Reshaping the Binding Pocket of Lysine Hydroxylase for Enhanced Activity
Fenghua Wang, Menglu Zhu, Zhan Song, Chao Li, Yuying Wang, Zhangliang Zhu, Dengyue Sun, Fuping Lu, Hui‐Min Qin
Abstract
The versatile synthetic intermediate (2S,4R)-4-hydroxylysine can be produced using l-lysine hydroxylase. However, the wild-type enzyme cannot effectively catalyze the C4 hydroxylation of l-lysine to form the product. To overcome this bottleneck, we modified the l-lysine hydroxylase from Niastella koreensis (NkLH4), using the semirational combinatorial active-site saturation test (CAST). We obtained a highly active mutant MT3 (Q161N/T162A/F178Y/E260D) with a 24.97-fold increase of kcat/Km, compared with the wild-type enzyme (791.33 mM–1 s–1 vs 31.69 mM–1 s–1).
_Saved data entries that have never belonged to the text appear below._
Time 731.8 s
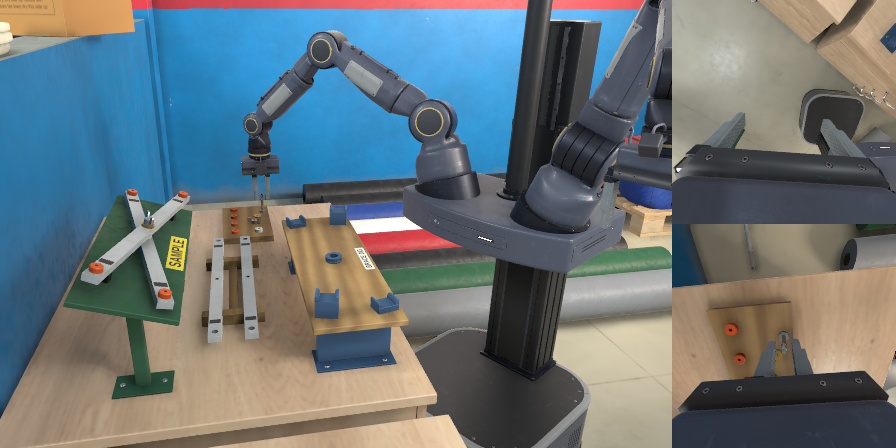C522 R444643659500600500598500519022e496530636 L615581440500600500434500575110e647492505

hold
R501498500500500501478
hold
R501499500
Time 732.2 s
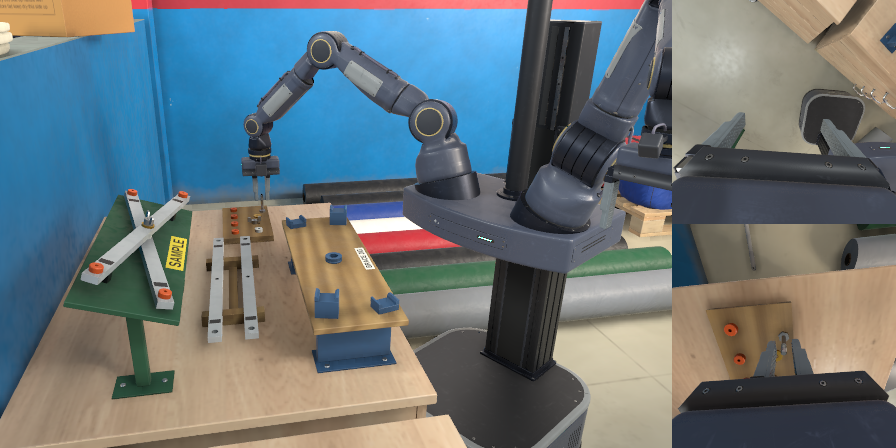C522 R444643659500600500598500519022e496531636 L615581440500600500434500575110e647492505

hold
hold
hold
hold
Further analysis of the structure–activity relationship via molecular dynamics (MD) simulations suggested that MT3 had a more flexible conformation, as well as an enlarged substrate-binding pocket with decreased steric hindrance and increased binding energy in substrate recognition. Our study provides a highly active NkLH4 mutant for potential commercial use in the production of enantiomerically pure (2S,4R)-4-hydroxylysine.